10 · Continuous revision (governing this handbook)

This handbook remains exploratory and must accept practical critique:

Every real project applying this handbook opens a bootstrap-feedback issue (in that project’s repo)
At least 3 different projects walking through L0–L3 before considering “v1” release (until then it is v0.x exploratory)
Every tool recommendation comes with practical evidence (which project used it + feedback); no evidence, no preference
At least 1 review per year: which tools are sunset, which new tools onboard

Self-governance red lines:

❌ This handbook claims to be “best practice” → delete that wording, revert to “exploratory”
❌ Tool menu unchanged ≥ 6 months → trigger review
❌ Project completes L0–L3 but main methodology §11 full loop fails → reverse-revise this handbook

Starter = solo / small team, Upgrade = team ≥ 5 or services ≥ 5.

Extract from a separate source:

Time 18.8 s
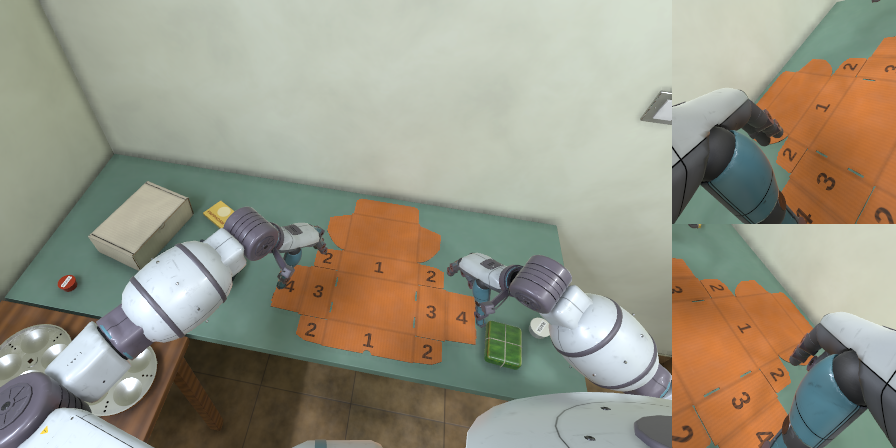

Capability	TS/Node	Go	Python	Java/Kotlin	.NET
Package/build	npm/pnpm + tsx / esbuild	go modules	poetry / uv	maven / gradle	dotnet sdk
Lint	ESLint	golangci-lint	ruff	Checkstyle / ktlint	Roslyn analyzers
Type	tsc strict	go vet+staticcheck	mypy	compiler builtin	compiler builtin
Static guard	dependency-cruiser	hand-written archtest	import-linter	ArchUnit	NetArchTest
Test	Jest / Vitest	testing+testify	pytest	JUnit 5	xUnit
Coverage	c8 / Istanbul → Codecov	-cover → Codecov	pytest-cov → Codecov	JaCoCo → Codecov	coverlet → Codecov
Dep vuln	npm audit + Dependabot	govulncheck + Dependabot	pip-audit + Dependabot	OWASP DC + Dependabot	dotnet vulnerable + Dependabot
DB migration	Prisma Migrate / Knex	golang-migrate	Alembic	Flyway / Liquibase	EF Core Migrations
Perf baseline	k6 / Artillery / Lighthouse CI	k6	Locust / k6	JMeter / Gatling	NBomber / k6
BDD	Cucumber.js	godog	behave	Cucumber-JVM	SpecFlow
Runtime agent	node-cron / BullMQ	time.Tick / robfig/cron	APScheduler / Celery	@Scheduled / Quartz	IHostedService + Quartz.NET

Universal layer (stack-agnostic):

Capability	Starter	Upgrade
Repo + CI/CD + kanban	GitHub (one-stop)	Azure DevOps (Boards/Pipelines/Repos/Artifacts/Test Plans 5-pack)
Vuln SAST	CodeQL (GitHub) / Semgrep	SonarCloud / Snyk
Container	Docker	Buildah / nerdctl
Orchestration	Cloud Run / Container Apps / ECS Fargate / direct systemd	Kubernetes (EKS / AKS / GKE)
IaC	Terraform	Pulumi / OpenTofu / Bicep (Azure)
GitOps	ArgoCD	Flux / Azure Deployment Environments
Telemetry	OpenTelemetry SDK + Grafana Cloud free	Application Insights / DataDog / New Relic / Honeycomb
Feature flag	Flipt / Unleash (OSS)	LaunchDarkly
Secrets	HashiCorp Vault / Azure Key Vault	Doppler / AWS Secrets Manager
AI Harness	Claude Code / Cursor / Copilot — pick one	Multi-role agent separation
DORA	Homemade scripts	Apache DevLake / Sleuth / DX
Incident management	PagerDuty free	Opsgenie / FireHydrant

Kubernetes adoption timing:

Solo / small team / services < 5: don’t go K8s, use Cloud Run / Azure Container Apps / ECS Fargate / VM systemd
Medium team / services 5-30: consider managed K8s (EKS / AKS / GKE)
Large team / services 30+: managed or self-managed K8s, service mesh on demand

Appendix B · Solo / small team / medium team tool differentiation

Capability	Solo	Small team (2-5)	Medium team (5-30)
Repo+CI	GitHub Free	GitHub Team / Azure DevOps Basic	GitHub Enterprise / Azure DevOps Server
Issue+kanban	GitHub Issues+Projects	+ Linear / Azure Boards	Linear / Jira / Azure Boards Pro
Comms	–	Slack free / Teams	Slack paid + PagerDuty
Vuln	Dependabot+CodeQL	+ Snyk free / Semgrep	+ Snyk team / SonarCloud
Coverage	Codecov free	Codecov team	SonarCloud
Telemetry	Grafana Cloud free	+ Sentry free	DataDog / Application Insights / New Relic
Secrets	Vault OSS / 1Password	Doppler / Vault Cloud	Vault Enterprise / AWS SM / Azure Key Vault
Feature flag	Flipt OSS / env switch	Unleash OSS	LaunchDarkly
AI Harness	Claude Code personal	Cursor Team / Claude for Teams	Cursor Enterprise / homemade eval
Runtime	Cloud Run / Container Apps	Managed K8s (if needed)	Full K8s + service mesh
DORA	Homemade scripts	Apache DevLake	DevLake / Sleuth / DX
Decision audit	Append-only markdown	+ SQLite	EventStoreDB / Postgres
Incident management	PagerDuty free (self on-call)	PagerDuty 5-user free	Opsgenie / FireHydrant

Upgrade principle: each tier-up, only swap the most painful 1-2 tools. Swapping 5 tools at once collapses team workflow for 4-6 weeks.